In the past three years I’ve “experimented” with quite a few different ways of looking at the world. I’ve been angry at everything, caught up in romance, completely focused on inner peace, and most recently, obsessed with self-improvement. While I would never advise anyone else to be so inconsistent with their state of mind, my own inconsistency has helped me get to the core of what I really desire: a life filled with beauty, romance, passion, and adventure. I want to be inspired, and nothing inspires quite like beauty.
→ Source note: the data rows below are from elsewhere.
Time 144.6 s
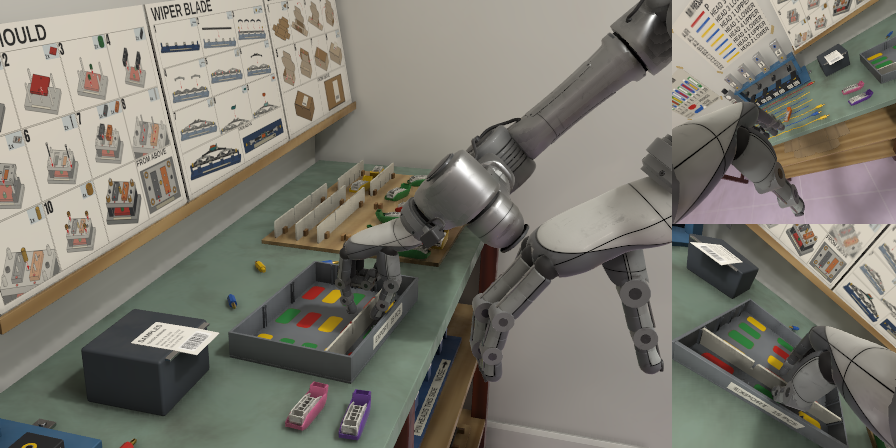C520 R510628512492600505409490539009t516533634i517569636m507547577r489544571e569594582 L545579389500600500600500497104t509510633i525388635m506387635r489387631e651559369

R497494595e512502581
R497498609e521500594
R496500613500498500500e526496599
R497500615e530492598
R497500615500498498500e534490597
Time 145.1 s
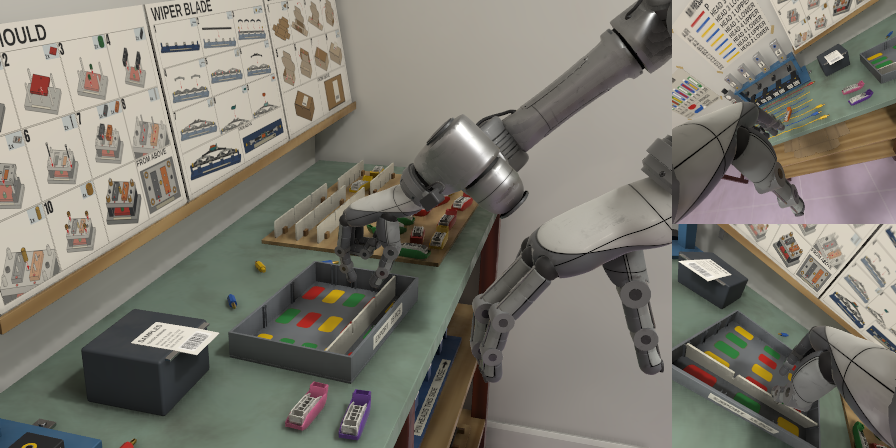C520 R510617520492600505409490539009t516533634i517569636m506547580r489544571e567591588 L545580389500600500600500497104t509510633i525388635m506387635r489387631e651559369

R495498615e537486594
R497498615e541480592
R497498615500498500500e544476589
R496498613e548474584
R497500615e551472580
What is beauty? Who defines it? Is it purely aesthetic, or something deeper? Is it an objective quality or is it, like the old expression tells us, merely found in the eye of the beholder? Can you actively pursue it, or can you only open yourself up to experience it?
I don’t have an answer to these questions and that’s okay with me. In a way, the mystery itself is beautiful. All I know is that I’ve seen glimpses of this mystical quality – most of them stumbled upon by accident – in the people, places, and things I’ve encountered in my life. Those glimpses have shown me that there is something more to life than the mundane, everyday concerns that normally fill my mind. There are things in this world that make my heart sing and my imagination run wild. And those things are what I want to spend my life seeking out.
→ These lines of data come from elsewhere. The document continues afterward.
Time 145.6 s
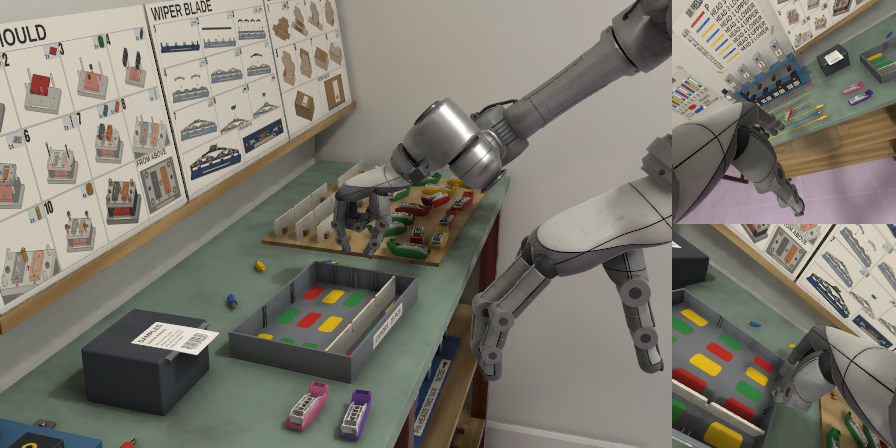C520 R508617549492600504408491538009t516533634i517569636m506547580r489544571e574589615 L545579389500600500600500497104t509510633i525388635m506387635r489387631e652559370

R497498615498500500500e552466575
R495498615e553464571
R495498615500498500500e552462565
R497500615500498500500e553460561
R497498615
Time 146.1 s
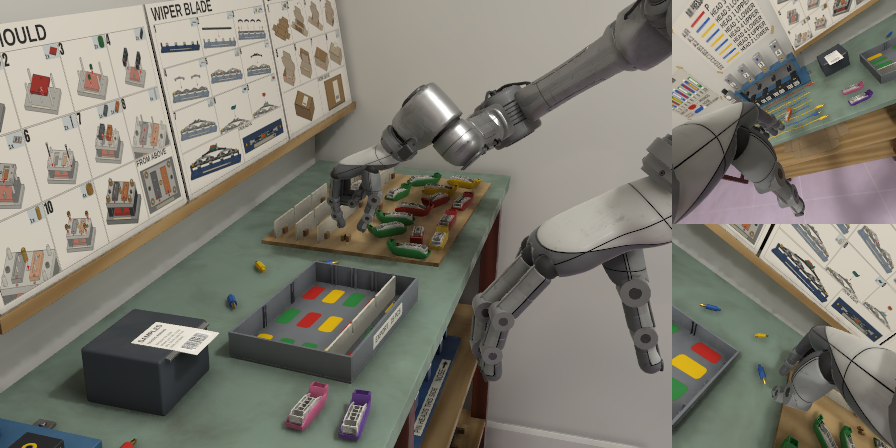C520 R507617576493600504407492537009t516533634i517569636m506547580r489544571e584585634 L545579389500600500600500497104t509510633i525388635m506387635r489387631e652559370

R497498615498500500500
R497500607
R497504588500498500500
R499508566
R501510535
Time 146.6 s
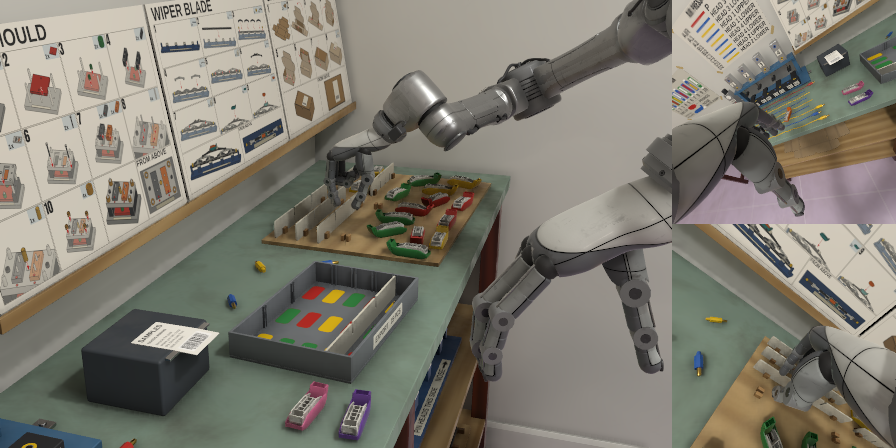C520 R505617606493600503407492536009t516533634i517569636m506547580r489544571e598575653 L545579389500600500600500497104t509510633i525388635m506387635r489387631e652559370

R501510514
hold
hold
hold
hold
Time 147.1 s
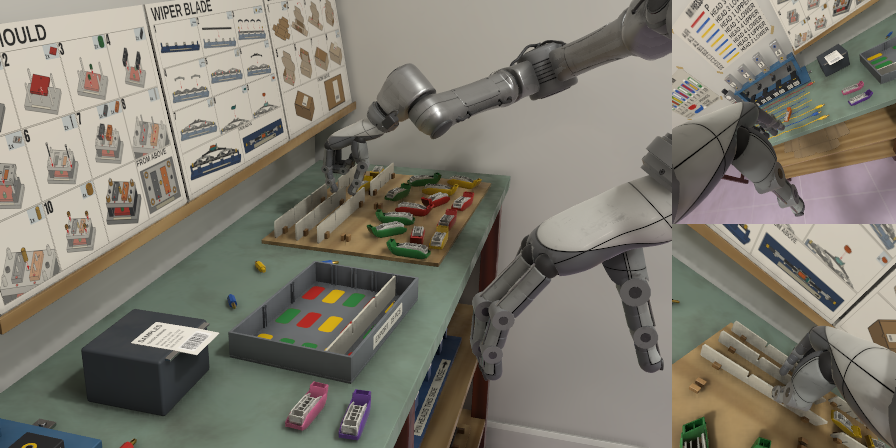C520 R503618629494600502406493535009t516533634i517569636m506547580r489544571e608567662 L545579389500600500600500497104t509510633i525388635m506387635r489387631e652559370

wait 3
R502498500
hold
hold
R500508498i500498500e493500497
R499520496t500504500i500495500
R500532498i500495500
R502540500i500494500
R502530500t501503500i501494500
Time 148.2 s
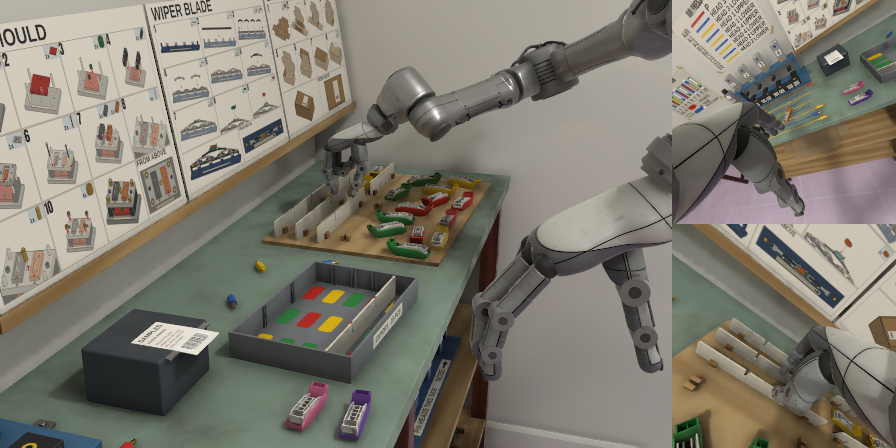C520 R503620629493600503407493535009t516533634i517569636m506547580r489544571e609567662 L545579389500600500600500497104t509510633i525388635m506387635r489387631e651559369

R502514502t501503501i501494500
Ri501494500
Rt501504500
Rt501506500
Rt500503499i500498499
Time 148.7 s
How does one do this? To be honest I’m still figuring that out. Sometimes I look at the world around me and beauty is the last thing I see. But as Confucius once said, “everything has beauty, but not everyone sees it.” Maybe trying to find the beauty in everything is overly romantic, a futile attempt to view the world with rose-colored glasses. But of course, life is really just a game of perception. We can choose to see the good or the bad in anything.
So I ask myself, why settle for the good when I can choose to see the beautiful?